Edicola rimossa, Nardini (PD) ancora botta e risposta con Ziello (Lega)

PISA – Non si attenuano le polemiche sulla rimozione dell’edicola in Borgo Stretto. Arriva la replica della Consigliera Regionale Alessandra Nardini (PD) alle esternazioni dell’On. Edoardo Ziello (Lega).

“Eccolo, immancabile, l’intervento scomposto dell’Onorevole Ziello sull’edicola-simbolo dei beni confiscati alla mafia rimossa dal giorno alla notte, il Primo dell’anno, da Borgo Stretto.
Ancora nessuna spiegazione per questa azione dalle modalità inaccettabili, condotta come un’imboscata.

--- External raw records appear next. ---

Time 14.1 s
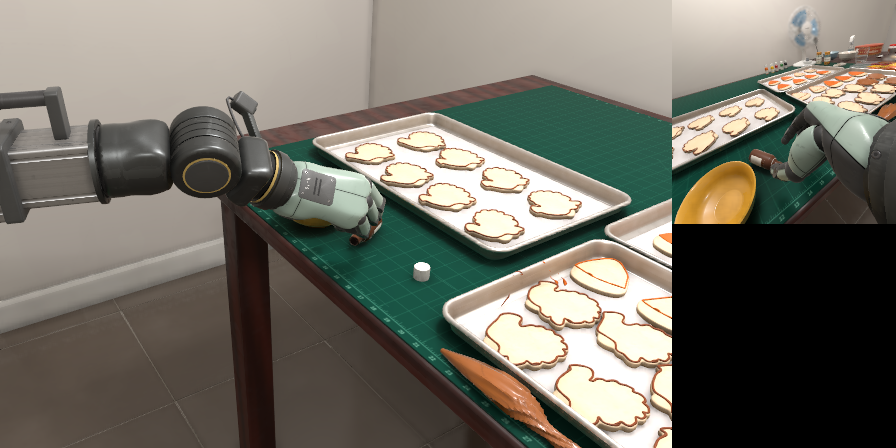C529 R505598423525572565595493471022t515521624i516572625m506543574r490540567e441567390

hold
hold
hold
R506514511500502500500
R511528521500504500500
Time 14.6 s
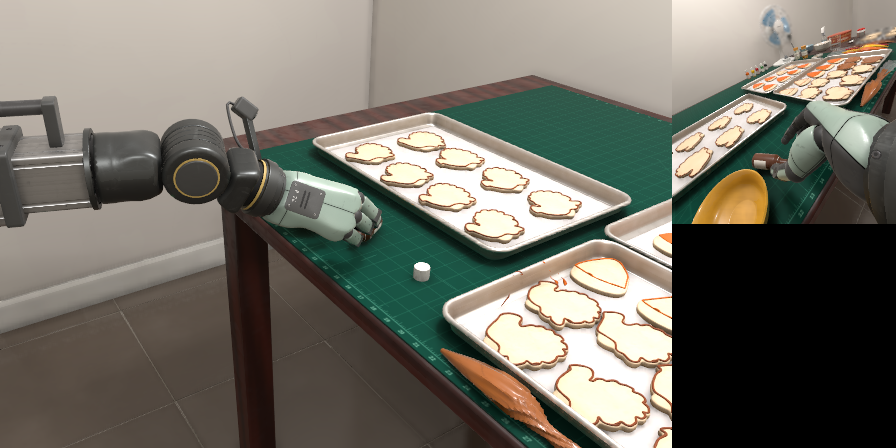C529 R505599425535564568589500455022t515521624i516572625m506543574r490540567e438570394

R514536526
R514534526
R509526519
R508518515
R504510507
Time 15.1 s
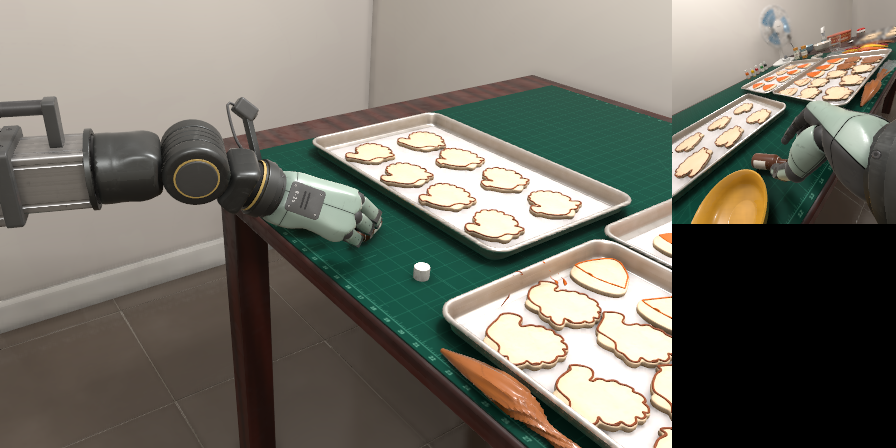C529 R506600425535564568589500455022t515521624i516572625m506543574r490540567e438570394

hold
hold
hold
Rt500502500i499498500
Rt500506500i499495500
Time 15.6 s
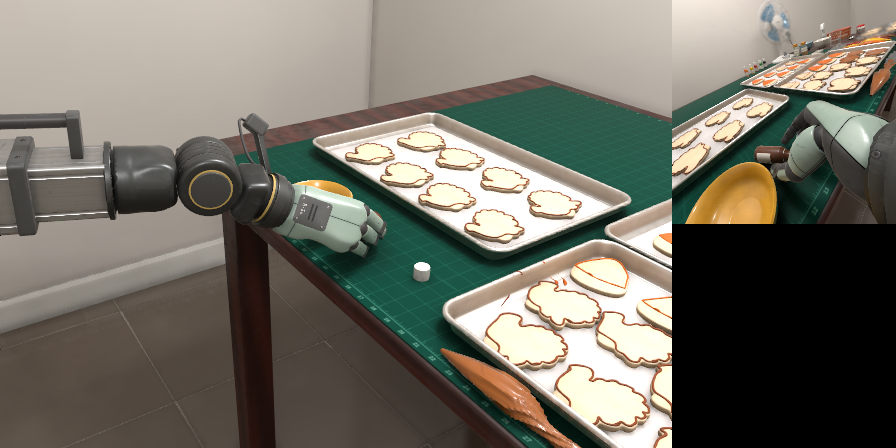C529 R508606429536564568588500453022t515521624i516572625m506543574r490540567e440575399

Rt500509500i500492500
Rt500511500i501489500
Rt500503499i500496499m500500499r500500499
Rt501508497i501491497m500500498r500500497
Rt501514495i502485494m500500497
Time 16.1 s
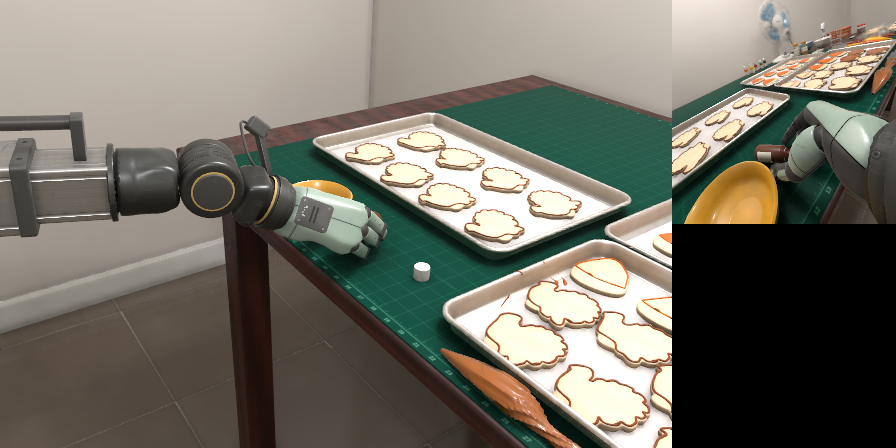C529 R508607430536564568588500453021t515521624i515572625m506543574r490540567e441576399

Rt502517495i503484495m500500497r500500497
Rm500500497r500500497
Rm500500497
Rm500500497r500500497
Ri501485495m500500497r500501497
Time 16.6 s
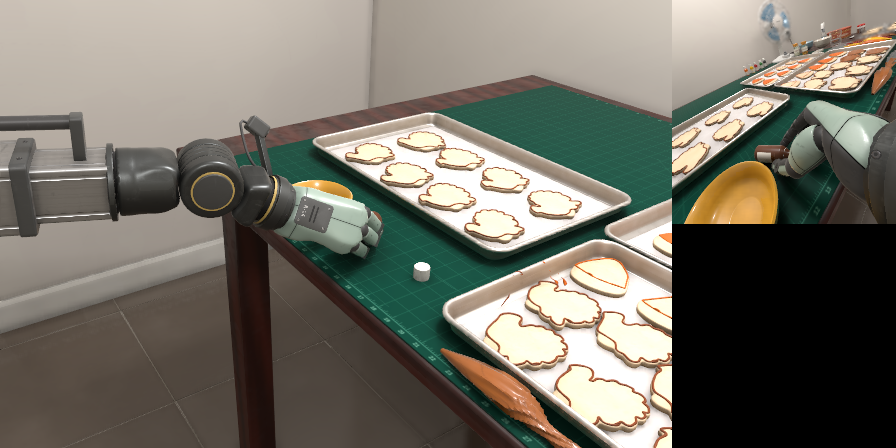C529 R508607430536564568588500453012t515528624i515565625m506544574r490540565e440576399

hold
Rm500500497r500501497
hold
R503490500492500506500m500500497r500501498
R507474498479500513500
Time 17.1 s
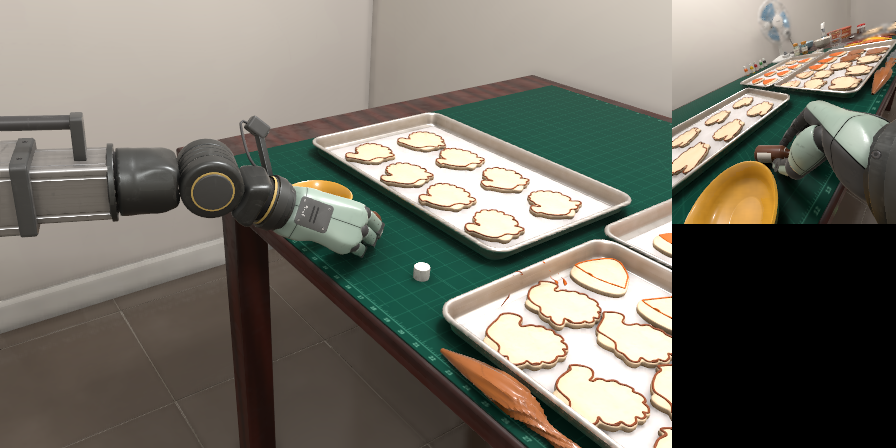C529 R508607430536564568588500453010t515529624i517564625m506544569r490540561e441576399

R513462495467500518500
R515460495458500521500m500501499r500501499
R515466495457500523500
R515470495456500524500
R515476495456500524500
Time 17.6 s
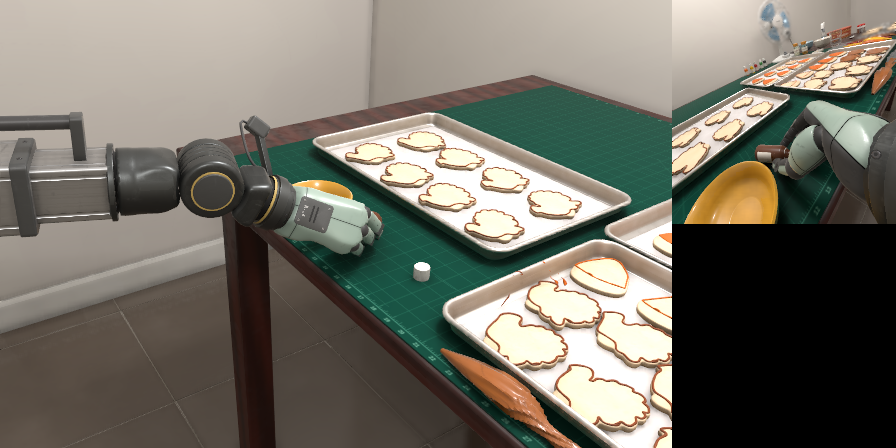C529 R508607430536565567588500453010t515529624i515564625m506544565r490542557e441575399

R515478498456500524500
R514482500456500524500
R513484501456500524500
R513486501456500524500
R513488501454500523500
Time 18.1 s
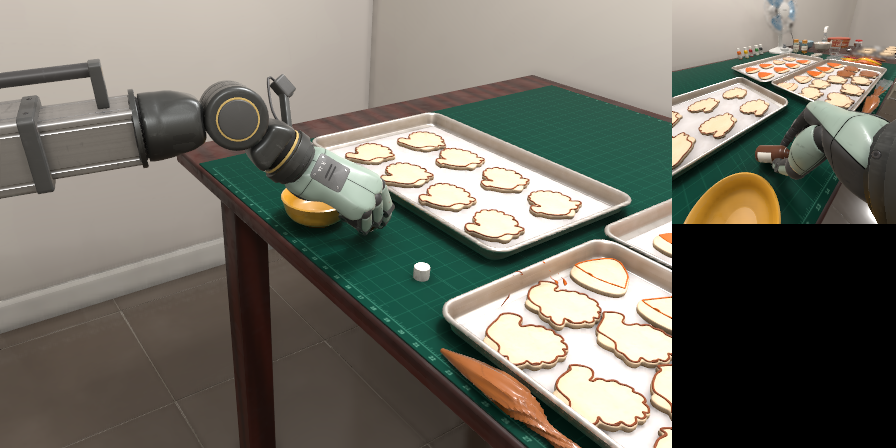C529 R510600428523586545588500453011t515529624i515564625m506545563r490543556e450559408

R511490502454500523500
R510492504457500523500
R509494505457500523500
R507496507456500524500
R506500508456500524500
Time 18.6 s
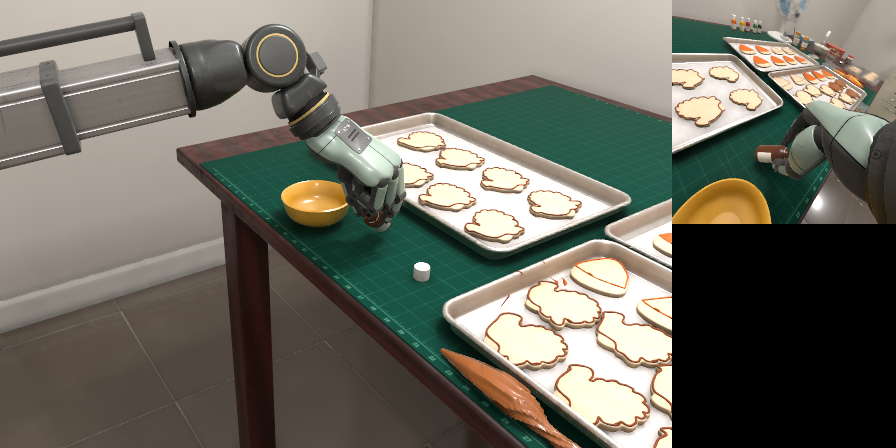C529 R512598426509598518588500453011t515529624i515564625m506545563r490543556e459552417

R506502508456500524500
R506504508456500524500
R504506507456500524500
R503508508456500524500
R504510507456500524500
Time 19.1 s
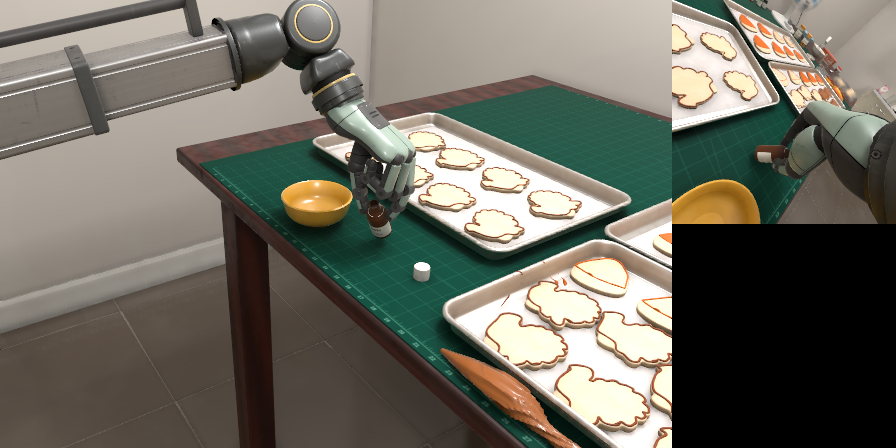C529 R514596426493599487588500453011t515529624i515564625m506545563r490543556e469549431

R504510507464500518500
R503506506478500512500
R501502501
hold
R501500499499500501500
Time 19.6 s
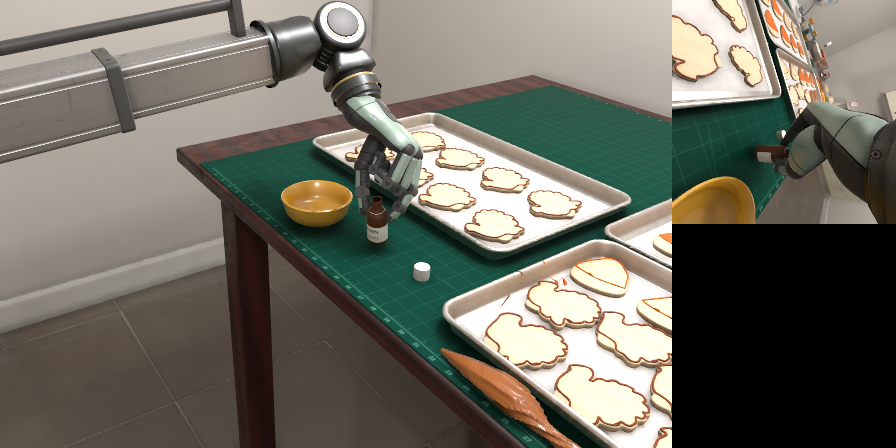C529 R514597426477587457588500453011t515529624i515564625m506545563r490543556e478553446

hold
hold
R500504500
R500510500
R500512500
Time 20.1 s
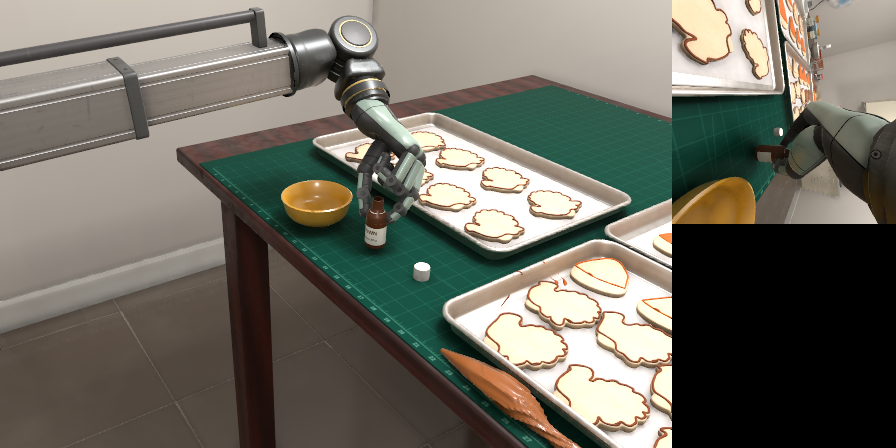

Anziché preoccuparsi di chiarire, il solito Ziello parla di una “carcassa di ferro degradata”, che dunque va semplicemente rimossa come si farebbe con una fioriera rovinata; per lui non rientra tra i doveri di chi siede nelle istituzioni favorire soluzioni affinché i simboli di legalità e antimafia possano restare vitali; un impegno, questo, assunto dallo stesso Sindaco di Pisa a maggio.

Meglio rimuovere il problema, ovviamente di nascosto e senza spiegazioni.
Consiglierei all’Onorevole di dare una telefonata al Sindaco Conti e intervenire giusto se ha una spiegazione plausibile da riferire per ciò che è successo. In caso contrario, meglio un decoroso e imbarazzato silenzio”.

Edoardo Ziello aveva scritto sul suo profilo Facebook: “La consigliera Picchi, del Pd di Pisa, dovrebbe sciacquarsi la bocca prima di citare delle personalità del calibro di Borsellino, Falcone e Dalla Chiesa.
Mi fa veramente ribrezzo vedere gli esponenti del Pd sminuire i nomi dei Grandi protagonisti dell’Antimafia e usarli come una turpe clava da agitare contro di me e il sindaco Conti, arrivando – addirittura – a chiedersi “quale educazione vogliamo dare ai nostri figli”. Sicuramente non quella di degradare le città con inutili ferraglie improvvisate a mausolei della legalità. La cultura dell’Antimafia si trasmette con i fatti: ecco la scelta di avere un assessore dedicato al contrasto alle mafie che con il Pd neanche esisteva e i percorsi culturali avviati nelle scuole, totalmente improntati alla concretezza e non alle tante belle chiacchiere vuote come veniva fatto prima. Al posto dell’edicola verrà collocata una targhetta come aveva detto lo stesso sindaco a più riprese, senza contare la possibilità di rendere la struttura meccanica più apprezzabile e collocarla in una zona che non contrasti con il suo paesaggio. Infine, mi fa davvero sorridere leggere il goffo tentativo di impartire delle lezioni di legalità a chi come me viene da una famiglia di questori della Polizia di Stato”.